She Only Has a Small Scar
When I was a medical student on my surgery rotation, I was working a shift with the trauma team. I’m observing a simple repair surgery when my trauma pager goes off.
I run into the trauma bay and a young gentleman is brought in on a stretcher with the lower half of his body covered in blood, but he’s awake and coherent.
He’s screaming and had been shot 15 times, all below the belt, and one shot had gone straight through his scrotum. We’re doing an evaluation when a code is called in the next pod over.
Turns out it’s the patient who was brought in with our current patient. Several of us run from patient one and into the next pod to see a woman lying on a stretcher receiving CPR.

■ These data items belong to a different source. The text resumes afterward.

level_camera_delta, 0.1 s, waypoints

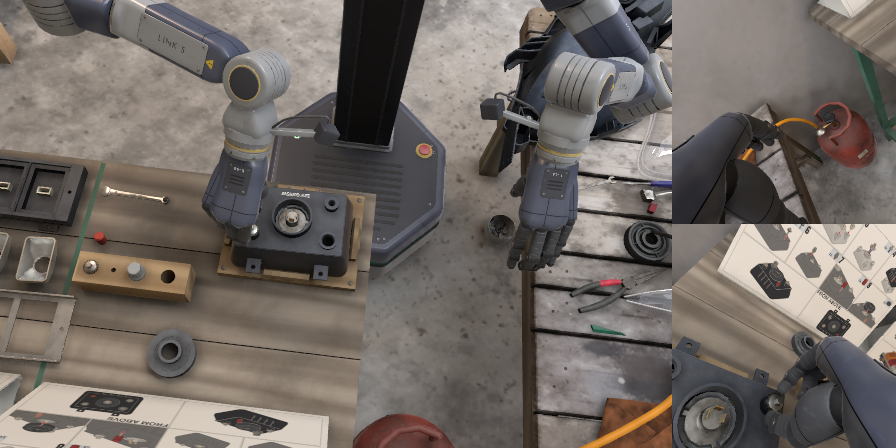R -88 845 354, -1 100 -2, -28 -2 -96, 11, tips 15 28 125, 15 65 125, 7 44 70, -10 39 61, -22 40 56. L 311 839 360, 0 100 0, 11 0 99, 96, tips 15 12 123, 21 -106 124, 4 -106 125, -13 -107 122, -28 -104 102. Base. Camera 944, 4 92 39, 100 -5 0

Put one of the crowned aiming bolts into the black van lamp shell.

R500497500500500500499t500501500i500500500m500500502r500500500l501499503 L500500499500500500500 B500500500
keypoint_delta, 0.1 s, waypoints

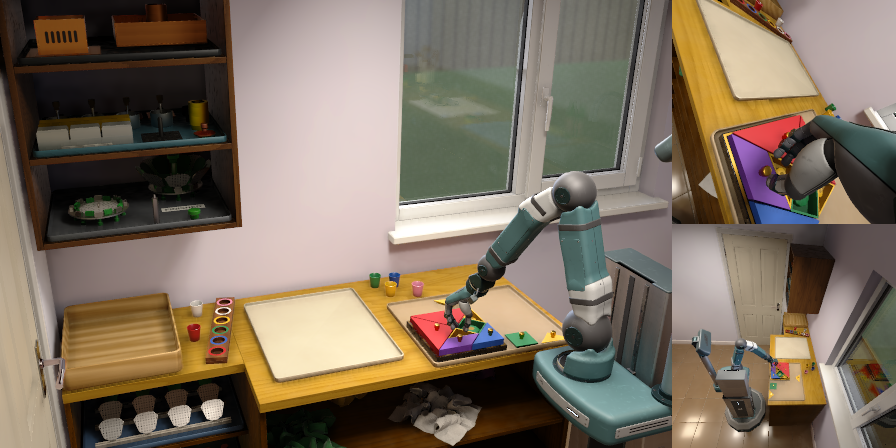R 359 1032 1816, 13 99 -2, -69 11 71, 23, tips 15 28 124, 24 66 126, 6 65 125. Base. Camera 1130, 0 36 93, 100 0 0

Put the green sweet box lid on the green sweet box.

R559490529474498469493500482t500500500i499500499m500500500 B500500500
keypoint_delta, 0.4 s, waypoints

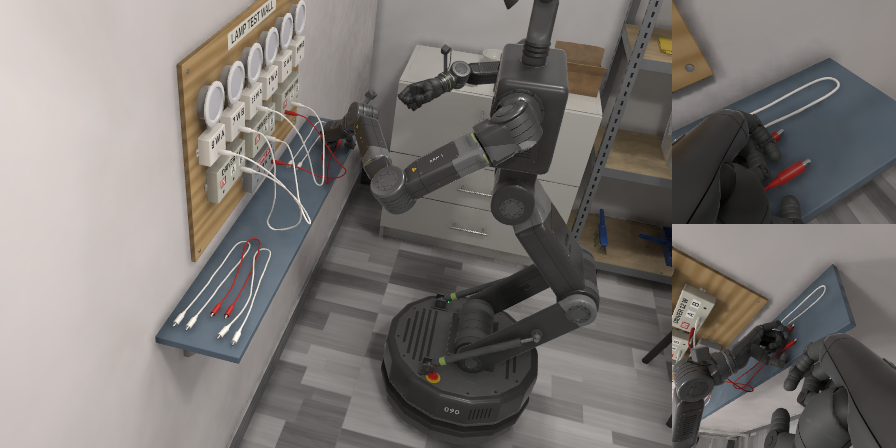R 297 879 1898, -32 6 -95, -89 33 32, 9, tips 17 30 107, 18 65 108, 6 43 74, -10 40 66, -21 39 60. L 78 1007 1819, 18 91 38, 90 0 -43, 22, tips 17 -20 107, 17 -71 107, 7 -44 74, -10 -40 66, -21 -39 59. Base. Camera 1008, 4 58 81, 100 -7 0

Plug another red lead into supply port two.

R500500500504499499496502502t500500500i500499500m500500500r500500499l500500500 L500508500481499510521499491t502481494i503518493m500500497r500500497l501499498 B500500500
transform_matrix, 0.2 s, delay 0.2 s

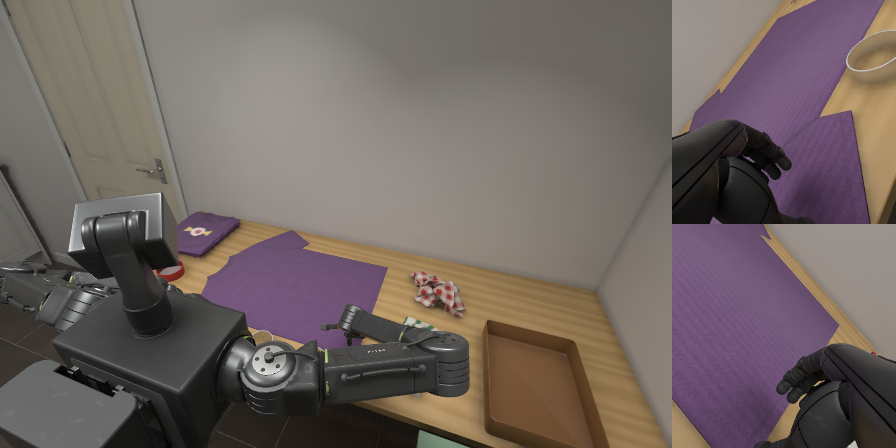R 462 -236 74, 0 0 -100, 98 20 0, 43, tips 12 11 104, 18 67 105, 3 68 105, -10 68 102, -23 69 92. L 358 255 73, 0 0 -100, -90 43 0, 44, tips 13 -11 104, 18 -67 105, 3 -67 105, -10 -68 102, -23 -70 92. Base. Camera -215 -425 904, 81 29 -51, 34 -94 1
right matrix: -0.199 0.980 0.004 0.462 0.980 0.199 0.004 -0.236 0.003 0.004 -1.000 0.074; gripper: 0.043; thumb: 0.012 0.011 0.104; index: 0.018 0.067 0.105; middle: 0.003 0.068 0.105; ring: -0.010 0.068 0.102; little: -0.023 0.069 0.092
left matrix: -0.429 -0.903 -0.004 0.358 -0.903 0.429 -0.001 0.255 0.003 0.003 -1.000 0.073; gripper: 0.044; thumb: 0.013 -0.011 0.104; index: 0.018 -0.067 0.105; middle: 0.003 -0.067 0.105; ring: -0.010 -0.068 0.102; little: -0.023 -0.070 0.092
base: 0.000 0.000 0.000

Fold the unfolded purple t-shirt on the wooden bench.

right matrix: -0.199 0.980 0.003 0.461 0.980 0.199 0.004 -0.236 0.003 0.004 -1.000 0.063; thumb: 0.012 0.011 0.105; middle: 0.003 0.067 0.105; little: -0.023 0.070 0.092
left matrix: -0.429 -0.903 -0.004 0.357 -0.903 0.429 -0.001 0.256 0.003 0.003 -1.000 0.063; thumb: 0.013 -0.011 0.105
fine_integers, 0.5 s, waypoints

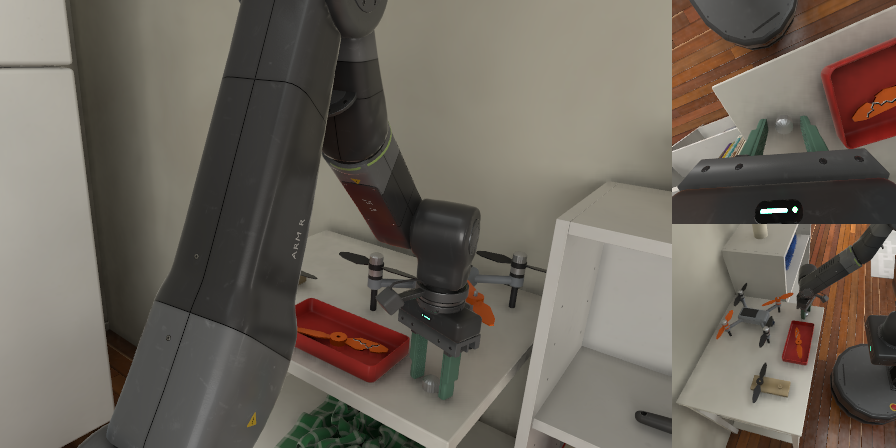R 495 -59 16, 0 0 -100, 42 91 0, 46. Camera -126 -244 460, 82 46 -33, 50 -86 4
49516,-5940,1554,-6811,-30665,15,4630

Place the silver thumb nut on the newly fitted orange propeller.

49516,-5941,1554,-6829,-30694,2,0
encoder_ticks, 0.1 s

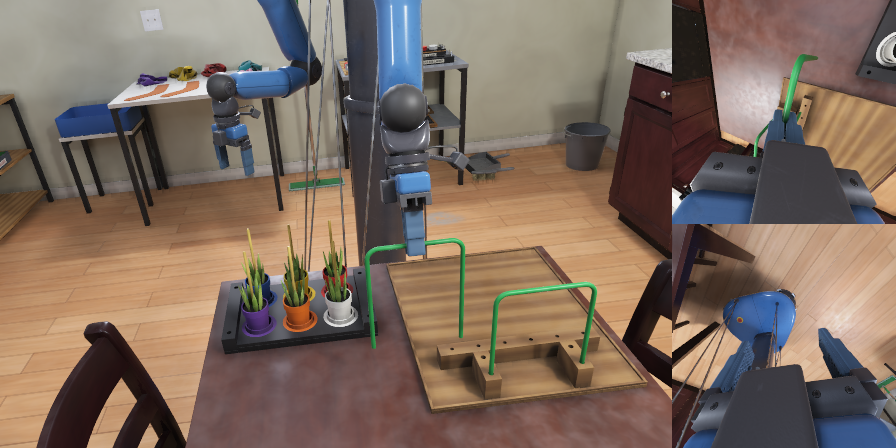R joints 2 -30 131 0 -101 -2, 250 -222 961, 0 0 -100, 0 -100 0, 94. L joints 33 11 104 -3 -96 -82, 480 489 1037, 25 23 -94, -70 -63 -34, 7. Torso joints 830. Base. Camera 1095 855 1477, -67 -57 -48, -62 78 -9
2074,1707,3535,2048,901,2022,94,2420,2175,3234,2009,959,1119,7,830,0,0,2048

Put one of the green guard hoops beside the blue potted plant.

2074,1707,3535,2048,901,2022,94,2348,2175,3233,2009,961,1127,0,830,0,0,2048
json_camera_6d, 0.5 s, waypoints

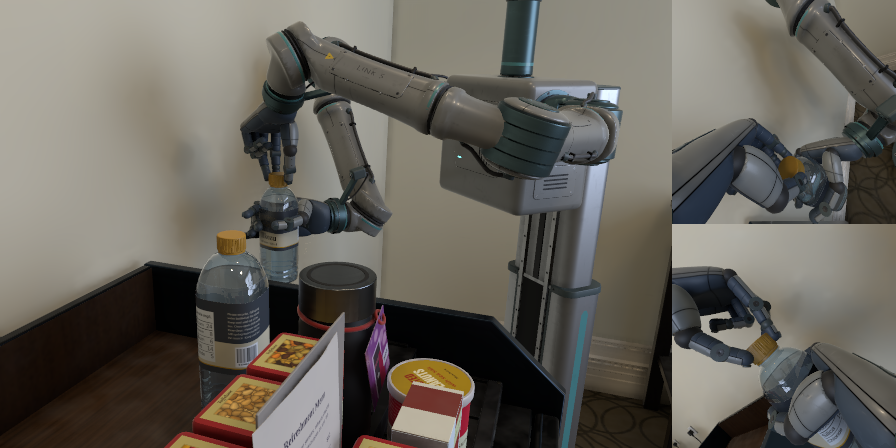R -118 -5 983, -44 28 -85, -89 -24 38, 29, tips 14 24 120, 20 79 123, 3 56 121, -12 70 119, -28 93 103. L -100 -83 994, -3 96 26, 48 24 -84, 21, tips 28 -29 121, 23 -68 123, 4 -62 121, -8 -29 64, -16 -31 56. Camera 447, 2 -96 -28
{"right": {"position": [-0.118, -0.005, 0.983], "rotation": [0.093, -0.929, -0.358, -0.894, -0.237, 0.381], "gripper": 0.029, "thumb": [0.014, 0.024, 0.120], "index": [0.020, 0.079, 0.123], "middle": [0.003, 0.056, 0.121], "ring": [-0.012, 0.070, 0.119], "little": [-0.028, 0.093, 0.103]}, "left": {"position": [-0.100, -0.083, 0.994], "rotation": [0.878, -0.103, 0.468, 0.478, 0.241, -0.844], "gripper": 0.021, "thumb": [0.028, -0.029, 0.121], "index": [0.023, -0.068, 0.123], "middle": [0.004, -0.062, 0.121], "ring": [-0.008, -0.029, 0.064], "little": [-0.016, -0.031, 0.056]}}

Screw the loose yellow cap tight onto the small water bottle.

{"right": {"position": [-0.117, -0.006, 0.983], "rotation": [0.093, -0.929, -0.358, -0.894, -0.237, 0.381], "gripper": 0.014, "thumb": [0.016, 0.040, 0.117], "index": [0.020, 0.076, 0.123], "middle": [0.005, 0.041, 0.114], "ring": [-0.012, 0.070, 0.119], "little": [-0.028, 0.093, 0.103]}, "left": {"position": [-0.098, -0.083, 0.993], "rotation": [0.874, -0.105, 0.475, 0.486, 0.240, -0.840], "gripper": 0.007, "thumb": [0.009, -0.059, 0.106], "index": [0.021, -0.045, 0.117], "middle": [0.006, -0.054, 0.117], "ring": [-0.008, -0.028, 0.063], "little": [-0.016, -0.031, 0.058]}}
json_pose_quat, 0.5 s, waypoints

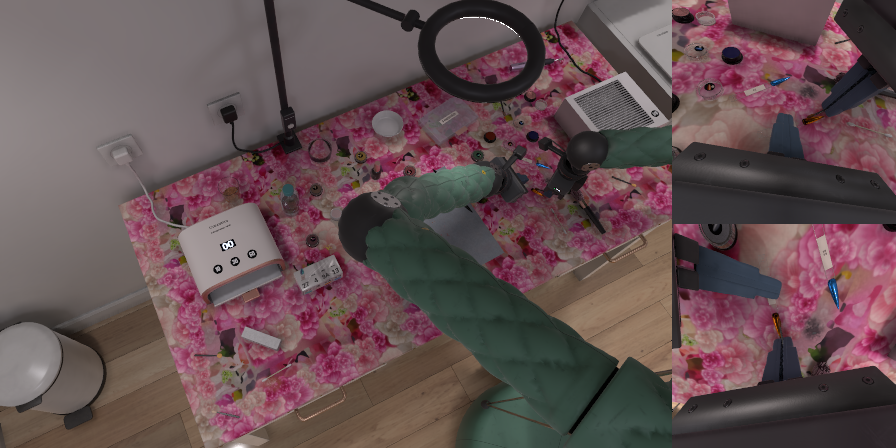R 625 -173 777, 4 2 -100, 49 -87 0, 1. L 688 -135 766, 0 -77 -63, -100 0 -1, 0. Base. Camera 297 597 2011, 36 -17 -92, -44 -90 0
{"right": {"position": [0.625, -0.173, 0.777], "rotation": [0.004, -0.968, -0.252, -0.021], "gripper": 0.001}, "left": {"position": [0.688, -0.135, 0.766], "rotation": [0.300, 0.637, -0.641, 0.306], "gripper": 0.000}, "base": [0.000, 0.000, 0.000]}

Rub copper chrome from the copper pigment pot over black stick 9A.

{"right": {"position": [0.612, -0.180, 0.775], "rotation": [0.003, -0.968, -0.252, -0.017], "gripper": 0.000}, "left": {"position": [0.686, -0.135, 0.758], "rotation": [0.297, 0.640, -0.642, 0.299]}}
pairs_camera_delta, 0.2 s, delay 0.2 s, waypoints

We roll the patient on her side to get her clothes off and notice she’s bleeding out of her back. There is a tiny exit wound and we piece together it’s a ricochet from our previous patient.
We take her to the trauma bay to perform the primary surgery. She’s not breathing and has no pulse. We intubate and find the entry point in the center of her chest.
Ultrasound confirms a hemothorax and we get a chest tube in place. Instantly there are two liters of blood gushing onto the floor. The resident I’m with immediately takes a scalpel and makes an incision, then they clip the sternum in half.
This woman’s chest is now completely open and we can see the heart, and the clean entry and exit wound. All of the blood and fluids we were pushing was just draining right out of her heart and into her chest.
We’re running her to an OR, when I notice she’s bleeding from every single opening in her body. Her body had used all its clotting agents.
The blood still flows but she can’t go for surgery under this duress. We transfer her to intensive care and monitor her for three weeks.
She can’t talk or move, and the family is having conversations about life support. I find out she was discharged as a quadriplegic and the future is bleak.
The real twist happens six months later. I was working a shift in intensive care and bring up this patient to my attending.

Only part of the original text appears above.